This is a meal, and we know that we are to wash up for meals. It is the same with this sacramental meal as it is with any meal. Before you eat, you wash up. That is just what you do.
We understand this by how we place our time of confession at the beginning of the service and the meal at the end of it. We wash up first, and then we eat.
But we want to make sure we truly understand how this “washing up” actually works. When the Lord instituted the Supper, this is one of the things He taught on. When the Lord had come to wash Peter’s feet, Peter naturally objected. It was not fitting that the Lord take the position of a slave. After a brief exchange, the Lord said this: “He that is washed needeth not save to wash his feet, but is clean every whit: and ye are clean, but not all. For he knew who should betray him; therefore said he, Ye are not all clean” (John 13:10–11).
Jesus has not yet washed Peter’s feet, but He says that Peter was already clean (and the others also, Judas only excepted). This clearly means that the foot-washing was a metaphor for what might be called the incidental cleansing of sanctification, and not the foundational cleansing of justification. Judas was wrong at the root, but the others were true followers of Christ.

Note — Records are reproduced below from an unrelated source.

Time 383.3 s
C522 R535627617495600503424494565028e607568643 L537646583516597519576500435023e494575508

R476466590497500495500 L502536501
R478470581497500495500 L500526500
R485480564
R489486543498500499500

Peter and the others were clean, the Lord said. He said this, despite knowing and predicting that they would all be scattered shortly. Peter’s betrayal is just hours in the future . . . and yet he was declared to be clean.
When you confess your sins at the beginning of the service, you are not accomplishing the actual cleansing that is necessary. You are rather testifying to the fact that you know that Christ is the only one who cleanses. And you, having been justified by faith alone, have been declared clean.
So come, and welcome, to Jesus Christ.